Fast alle anderen lachten über die Scherze. Fast alle

hatten ihren Spaß an den „Kabbeleien“.
Bis nach gut einem halben Jahr die ersten Unterlagen „verschwanden“ und der Ton deutlich spürbar rauher wurde.
Bis ich von ihm immer häufiger mit beispielsweise „was bist du für ne blöde Kuh“ angeschnauzt wurde oder er mich im Zusammensein mit den anderen Kollegen ganz augenscheinlich ignorierte, mich nicht mehr zurückgrüßte, mich anrempelte oder mir nur noch abwertende und verletzende Antworten auf fachliche Fragen gab…

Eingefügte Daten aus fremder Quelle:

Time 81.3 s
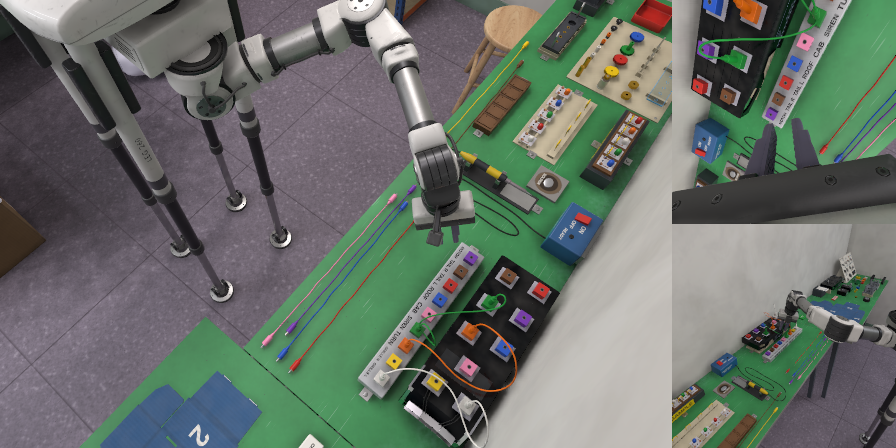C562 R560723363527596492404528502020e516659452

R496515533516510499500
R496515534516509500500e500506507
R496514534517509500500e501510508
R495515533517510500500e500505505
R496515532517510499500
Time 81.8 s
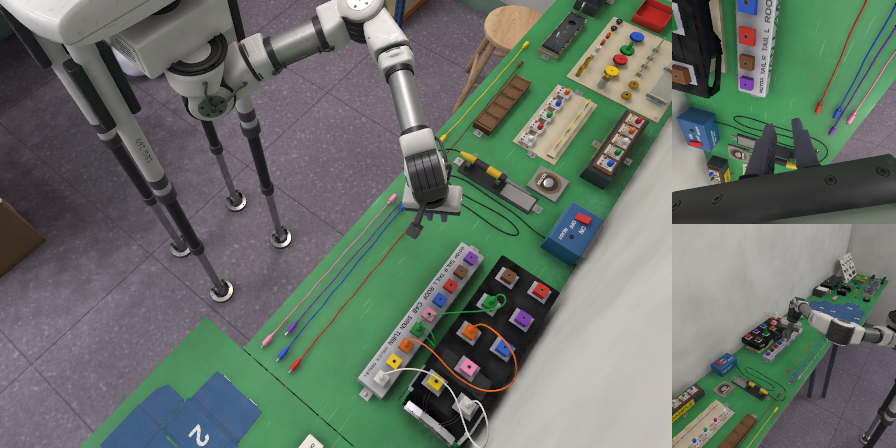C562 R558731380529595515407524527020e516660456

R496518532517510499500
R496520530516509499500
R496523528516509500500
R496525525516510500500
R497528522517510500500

Bis die Hausärztin mir keine weiteren Beruhigungsmittel mehr verschreiben wollte, sich auch wegen meiner starken Gewichtsabnahme und Zittrigkeit sowie den zunehmenden „depressiven Verstimmungen“ sorgte… und mich krank schrieb.

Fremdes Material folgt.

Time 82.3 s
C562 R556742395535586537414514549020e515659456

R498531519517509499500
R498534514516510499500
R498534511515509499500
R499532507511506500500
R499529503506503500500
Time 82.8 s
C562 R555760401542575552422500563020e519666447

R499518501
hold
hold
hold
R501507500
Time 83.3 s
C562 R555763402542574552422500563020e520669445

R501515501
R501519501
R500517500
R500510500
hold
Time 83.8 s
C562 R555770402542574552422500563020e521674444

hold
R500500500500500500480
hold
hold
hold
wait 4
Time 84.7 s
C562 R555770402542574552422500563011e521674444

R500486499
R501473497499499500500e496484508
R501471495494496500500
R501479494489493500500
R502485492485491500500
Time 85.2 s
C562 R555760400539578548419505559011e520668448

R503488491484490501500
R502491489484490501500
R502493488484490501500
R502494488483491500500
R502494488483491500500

Meine Kündigung allerdings war ganz offenbar schon einige Wochen vorher auf seinem „Mist“ gewachsen und wurde mir dann zugestellt.

Heute ist „Behaupte dich gegen Mobbing – Tag“.
Wo hört Necken auf, wo fängt Mobbing an?

Schon in der Kindheit, in der Kita und später in der Schule… fängt das an.
Kann die betroffenen Kinder mürbe und anfällig machen für den Rest ihres Lebens.
Zieht heutzutage durch die mediale Vielfältigkeit ungeahnte, riesengroße Spiral-Kreise…
#metoo – sexuelle Belästigung – ist auch eine Art von Mobbing.

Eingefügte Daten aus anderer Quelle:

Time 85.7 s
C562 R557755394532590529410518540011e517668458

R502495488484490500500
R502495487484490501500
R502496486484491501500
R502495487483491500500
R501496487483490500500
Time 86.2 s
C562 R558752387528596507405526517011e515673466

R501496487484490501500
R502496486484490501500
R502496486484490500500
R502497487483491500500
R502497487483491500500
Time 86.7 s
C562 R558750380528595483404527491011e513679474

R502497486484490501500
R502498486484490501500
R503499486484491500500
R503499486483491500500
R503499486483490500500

Mobbing ist  Unterdrückung, Erniedrigung, Demütigung und Machtmissbrauch, Herabwürdigung und gewollte Selbstbewusstseins-Kränkung.

Wenn der Boss oder die Chefin selbst  einen oder mehrere der  „Untergebenen“  mobben,   ist das „Bossing“ und zeigt die nicht vorhandene  Leitungs- und Sozialkompetenz des Vorgesetzten.

Das zu wissen, hilft  einem Mobbing-Betroffenen aber nicht wirklich weiter.

Es sind oft erstmal Worte, die für andere spaßig klingen, die aber nicht spaßig sind.
Wenn Herr X. im Beisein von Kollegen grinsend „Naa, heute schon ne Runde unterm Schreibtisch gehockt?“ sagt, klingt das nichts von der „Vorher-Situation“ Wissende schon mal wie ein Scherz.
Für denjenigen, der aber unter den Schreibtisch krabbeln musste, weil Herr X. fünf Minuten vorher, als noch keine weiteren Kollegen dabei waren, von DEM Schreibtisch ein paar Unterlagen herunter“geschubst“ hat… und danach grinsend-polternd sagte „Heben Sie das gefälligst auf!“ – für denjenigen klingt das fies, demütigend und herablassend.

Keiner kann einem anderen das Maß vorgeben, was er auszuhalten hat.
Jeder Mensch und jedes Tier hat unterschiedliche Empfindungen und damit auch unterschiedliche Belastbarkeits-Grenzen.

Sich gegen Mobbing zu behaupten, ist sicher in manchen „Fällen“ machbar.
Wenn zum Beispiel andere Kollegen, die vielleicht auch was mitbekommen (haben), den Ar… in der Hose haben und den Betroffenen nicht alleine im sauren Regen stehen lassen.
Wenn es einen vernünftigen Betriebsrat, Gleichstellungsbeauftragten oder andere(n) Ansprechpartner in der Firma gibt, dem man auch wirklich vertrauen kann.
Wenn es eben NICHT der/die Vorgesetzte ist, der/die selbst mobbt.
Wenn es…  endlich mal allen klar wird, das Mobbing ein Zeichen für Unfähigkeit des Mobbers selber ist.
Und wenn die „Opfer“ nicht mehr verhöhnt oder in die Enge getrieben werden.
Sondern Hilfe finden statt Spießruten laufen zu müssen…
Wenn sie nicht mehr vom Jobcenter oder Arbeitsamt erstmal ne Sperre bekommen, weil sie selbst erst alles beweisen müssen und das dann ewig lange durch einige Amtsräume und Hände gereicht wird, um es zu prüfen.
Wenn sie nicht mehr das Gefühl vermittelt bekommen, „Täter“ statt „Betroffene“ zu sein und somit nicht mehr als „Du bist doch selbst schuld“-Verhämte behandelt werden.

Wenn die Mobber für ihr Tun bestraft werden und nicht die Gemobbten, die unter der Existenznot leiden müssen – DANN kann man sich gegen Mobbing behaupten…

Ein Gedanke zu “Necken? Ärgern? Mobben?

  1. Oi….das kommt mir wirklich sehr bekannt vor….zu bekannt. Alles…..von Gewichtsabnahme bis hin zu den Beruhigungsmitteln und der Gewichtsabnahme. Bis hin zur Krankschreibung. Und einer Kündigung, die allerdings auf meinem Mist gewachsen ist.